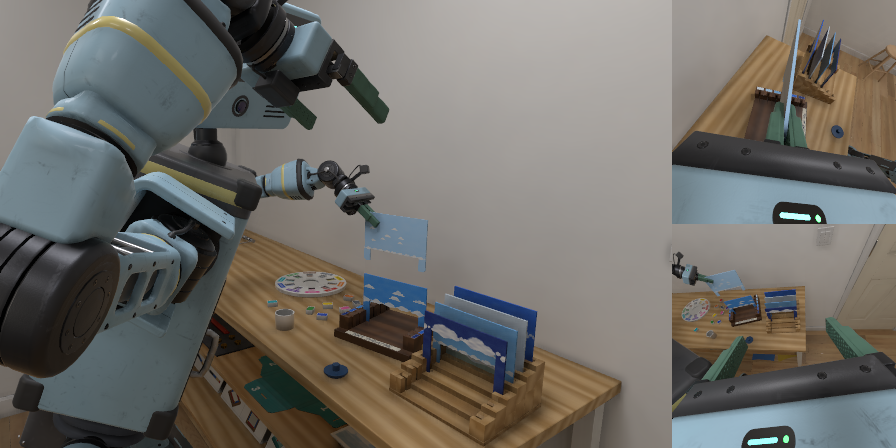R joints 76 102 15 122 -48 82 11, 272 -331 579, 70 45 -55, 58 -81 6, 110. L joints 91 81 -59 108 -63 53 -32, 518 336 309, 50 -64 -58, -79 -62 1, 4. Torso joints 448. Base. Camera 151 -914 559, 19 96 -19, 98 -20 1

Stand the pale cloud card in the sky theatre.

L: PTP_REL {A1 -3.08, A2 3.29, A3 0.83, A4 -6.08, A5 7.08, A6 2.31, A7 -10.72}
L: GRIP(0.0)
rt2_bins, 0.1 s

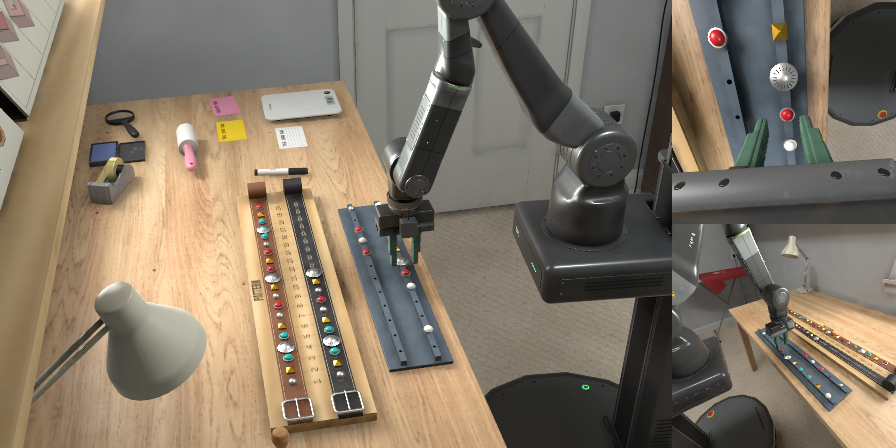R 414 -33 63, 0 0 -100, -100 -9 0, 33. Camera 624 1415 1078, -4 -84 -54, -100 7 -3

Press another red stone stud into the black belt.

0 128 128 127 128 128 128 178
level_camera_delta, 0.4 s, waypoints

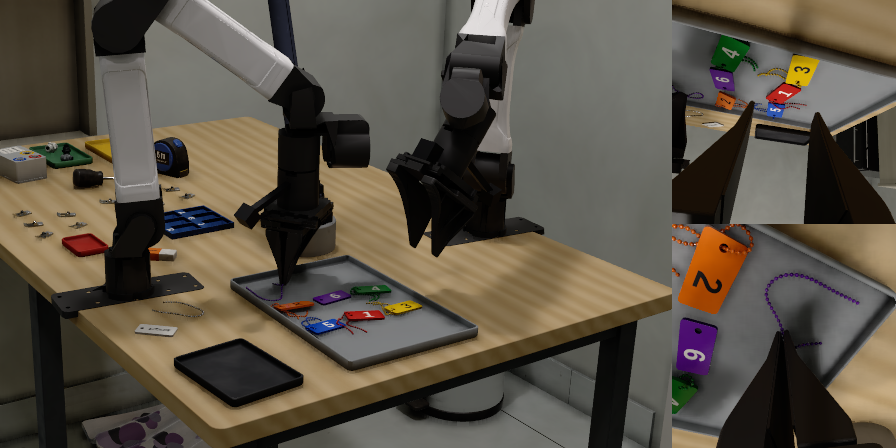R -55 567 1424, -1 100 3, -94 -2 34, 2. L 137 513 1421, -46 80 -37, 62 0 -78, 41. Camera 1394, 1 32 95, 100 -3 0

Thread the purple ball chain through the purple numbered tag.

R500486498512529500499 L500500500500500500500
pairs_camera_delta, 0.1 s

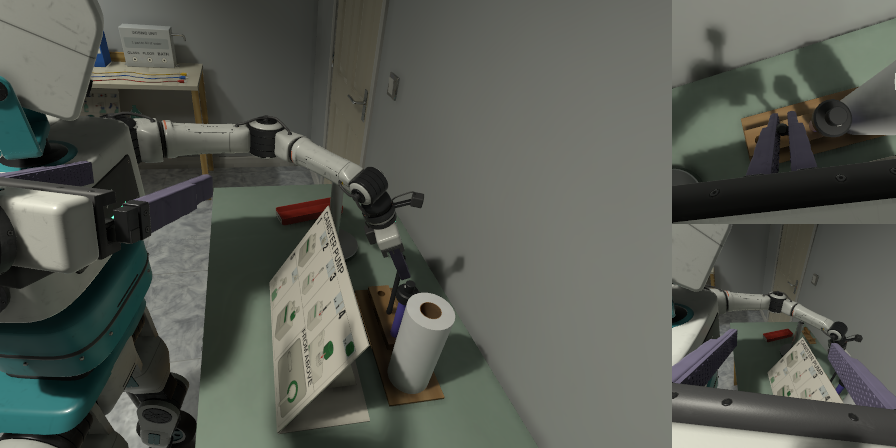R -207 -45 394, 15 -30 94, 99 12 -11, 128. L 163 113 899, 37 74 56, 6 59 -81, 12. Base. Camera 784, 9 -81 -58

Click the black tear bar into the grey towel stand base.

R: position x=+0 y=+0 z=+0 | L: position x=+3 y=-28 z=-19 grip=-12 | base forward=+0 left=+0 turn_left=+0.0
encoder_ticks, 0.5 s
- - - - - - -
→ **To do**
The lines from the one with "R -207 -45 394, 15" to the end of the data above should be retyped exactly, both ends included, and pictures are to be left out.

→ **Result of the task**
R -207 -45 394, 15 -30 94, 99 12 -11, 128. L 163 113 899, 37 74 56, 6 59 -81, 12. Base. Camera 784, 9 -81 -58

Click the black tear bar into the grey towel stand base.

R: position x=+0 y=+0 z=+0 | L: position x=+3 y=-28 z=-19 grip=-12 | base forward=+0 left=+0 turn_left=+0.0
encoder_ticks, 0.5 s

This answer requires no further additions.